Dukan Do It: Week 2

Shaun and I are 10 days in and still going strong on the Dukan diet. When I left you last week, we had made it through the Attack Phase and into the Cruise Phase, which felt like such a relief! In the Cruise Phase, vegetables are added to your meal plans and it makes such a refreshing difference.

Once in the Cruise Phase, we are to alternate days between Pure Protein (PP) and Protein Vegetable (PV). Somehow now going back to those Pure Protein days doesn't seem so terrible and the vegetable days feel like a treat. #whowouldhavethoughtit

One thing that has become apparent and pretty frustrating is that I feel as though I am ALWAYS cooking. There is always something to prep, chop, shop for or clean up. By last night, I have to admit, I was pretty tired of doing it all. After just a week of this, I'm questioning how I'm going to find the time to squeeze all of this in. On Monday afternoon, amongst other prep, I processed two heads of cauliflower and froze them to be used as pizza crust, fried rice or as a taco bowl base throughout the week, thinking that it would make such a difference in prep time on the weeknights. Well, it still required defrosting, heating, draining, mixing, shaping and baking, negating a quick dinner. Instead we sat down to eat at 9:00 last night. It wasn't great. But on the upside, the cauliflower pizza was!

I made two personal pizzas using half a head of finely chopped cauliflower. These came out great! And we were stuffed afterwards. I topped mine with turkey pepperoni, while Shaun added some sautéed mushrooms to his.

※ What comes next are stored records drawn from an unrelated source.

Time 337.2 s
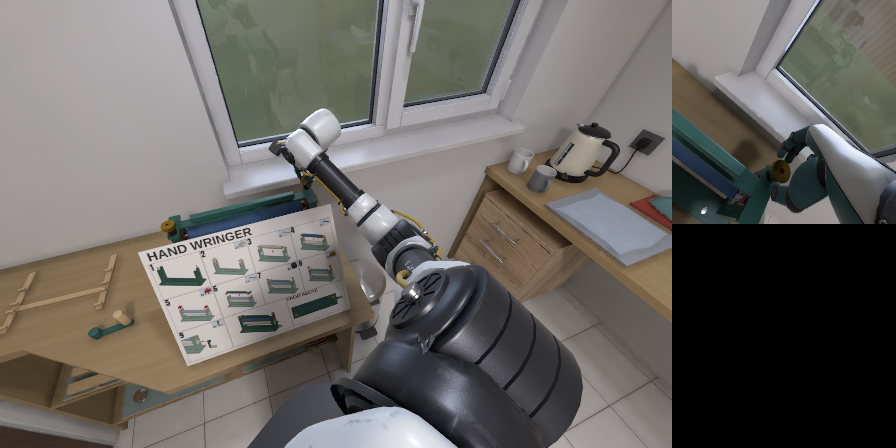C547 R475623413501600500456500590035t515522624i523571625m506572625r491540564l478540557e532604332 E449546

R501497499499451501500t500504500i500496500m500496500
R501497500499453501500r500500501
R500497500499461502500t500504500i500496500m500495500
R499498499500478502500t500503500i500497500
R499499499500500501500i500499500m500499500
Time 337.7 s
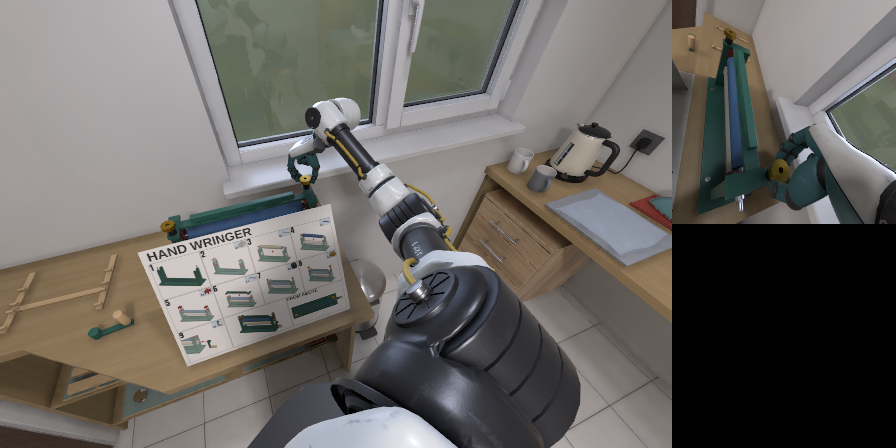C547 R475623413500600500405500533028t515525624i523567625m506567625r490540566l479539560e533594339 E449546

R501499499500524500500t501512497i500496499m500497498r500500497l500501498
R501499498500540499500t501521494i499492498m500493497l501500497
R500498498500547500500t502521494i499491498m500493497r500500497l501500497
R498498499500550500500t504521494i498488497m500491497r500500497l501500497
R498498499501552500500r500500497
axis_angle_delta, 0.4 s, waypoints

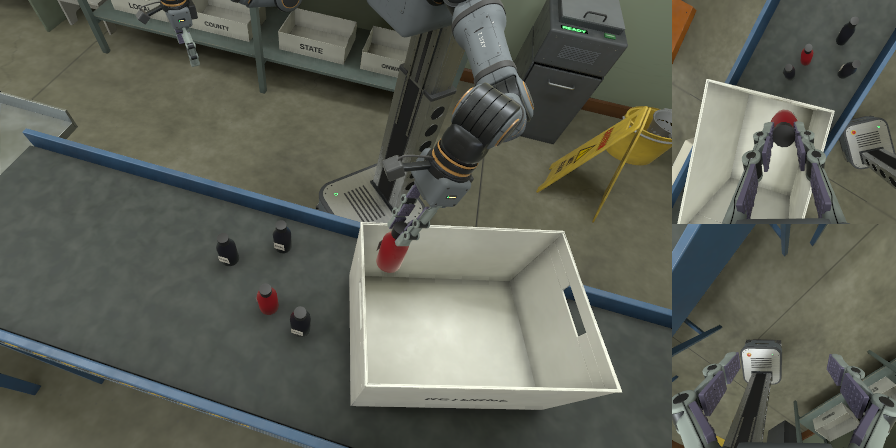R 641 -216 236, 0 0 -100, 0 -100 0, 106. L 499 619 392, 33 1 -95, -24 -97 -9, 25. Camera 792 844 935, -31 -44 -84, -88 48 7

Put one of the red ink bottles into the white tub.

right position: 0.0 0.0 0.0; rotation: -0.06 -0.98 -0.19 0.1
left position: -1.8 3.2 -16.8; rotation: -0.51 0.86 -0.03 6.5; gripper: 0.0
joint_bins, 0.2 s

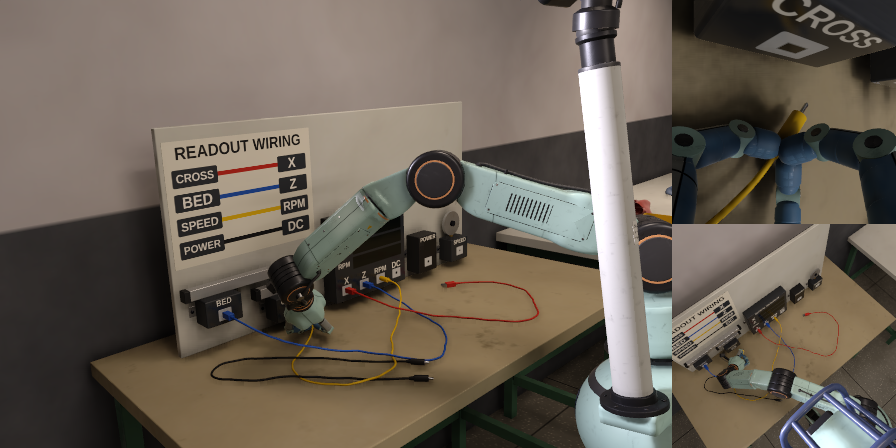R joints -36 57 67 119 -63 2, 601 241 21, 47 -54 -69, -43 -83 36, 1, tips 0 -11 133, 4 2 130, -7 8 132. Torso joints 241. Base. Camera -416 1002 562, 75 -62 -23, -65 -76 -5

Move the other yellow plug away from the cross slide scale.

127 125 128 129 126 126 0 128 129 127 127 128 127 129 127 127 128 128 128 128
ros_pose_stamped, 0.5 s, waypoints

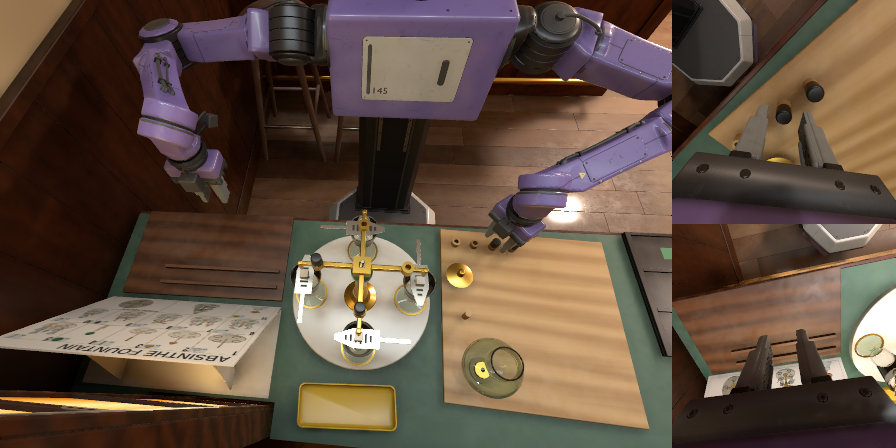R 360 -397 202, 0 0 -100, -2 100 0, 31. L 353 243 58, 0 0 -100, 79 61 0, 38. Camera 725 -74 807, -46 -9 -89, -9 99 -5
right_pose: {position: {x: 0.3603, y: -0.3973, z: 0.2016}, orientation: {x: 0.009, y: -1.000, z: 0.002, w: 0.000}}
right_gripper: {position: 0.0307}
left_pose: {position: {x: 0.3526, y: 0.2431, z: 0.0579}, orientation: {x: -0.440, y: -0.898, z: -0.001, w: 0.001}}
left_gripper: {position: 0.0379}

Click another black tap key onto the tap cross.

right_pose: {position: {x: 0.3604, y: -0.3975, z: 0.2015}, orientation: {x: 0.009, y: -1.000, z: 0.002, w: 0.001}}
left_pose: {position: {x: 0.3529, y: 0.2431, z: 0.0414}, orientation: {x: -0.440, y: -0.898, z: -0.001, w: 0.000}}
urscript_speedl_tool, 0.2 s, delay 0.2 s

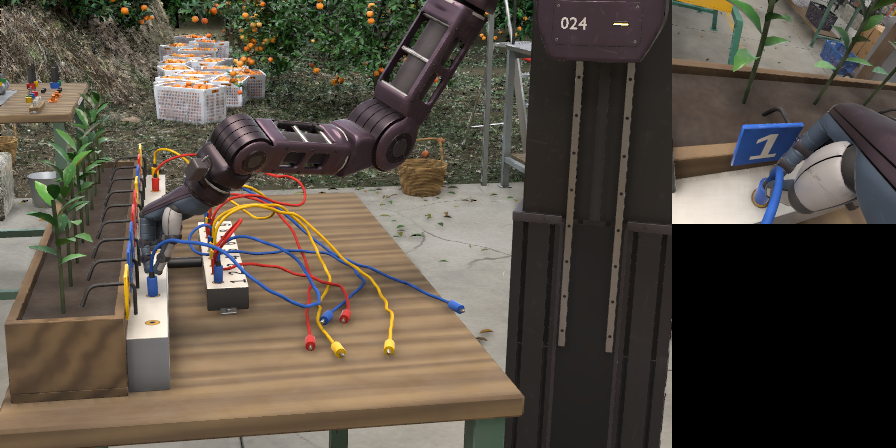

Updated to note: I made the crust by following this recipe/tutorial. I used half of a large head of cauliflower for 2 hearty personal pizzas, which fed 2 people generously, and froze the rest in a plastic bag for another night. I made a few adaptations to the crust: I used only fat free mozzarella, I did not use parmesean cheese. I also added oregano and a pinch of garlic powder to the crust. On top, I used plain tomato sauce that I seasoned with oregano and basil (fresh basil would be awesome on this!), fat free shredded mozzarella, and turkey pepperoni. Yum!

It was a great dinner, but was for sure a lot of work.

On the grocery side, I've found that we are certainly spending a significant amount more over the last week+. I hope it's due to ramping up, buying the diet staples and finding our footing, but I'll be interested to track it over the next few weeks.

Also - the dishes. They are never ending honestly. Our dishwasher is full to the brim every night, and there's more piling up.

But...all complaining aside, overall I'm feeling pretty good. My clothes are fitting better than they have in a long time and I've lost 5 pounds in just over a week. I wish I had taken my measurements before I started since I'm pretty positive I'm losing a lot in inches as well. And lastly, I sat and flagged a ton of recipes from the Dukan Diet Cookbook last night and can't wait to dive into some of those in the coming weeks and will be sure to share as I try them out.

Meanwhile, here's some samples of what we've been eating:

Breakfast: mushroom & FF feta frittata, hard boiled eggs, turkey bacon, smoked salmon scrambed eggs, smoked salmon galette

Lunch: turkey burgers, deli turkey slices & FF cheese roll-ups, smoked salmon & FF cream cheese roll-ups, taco bowls over broccoli slaw or as lettuce wraps, grilled chicken breast

Dinner: cauliflower-crusted pizza, steak, chicken, fish, chicken sausages, roasted vegetables on the side

Snacks: FF cottage cheese w/cinnamon & vanilla, sugar-free Jell-O, string cheese, turkey pepperoni, veggies & yogurt dip


So that's my wrap up as we embark on week 2!

Any other Dukan-ers out there? What have you been eating lately?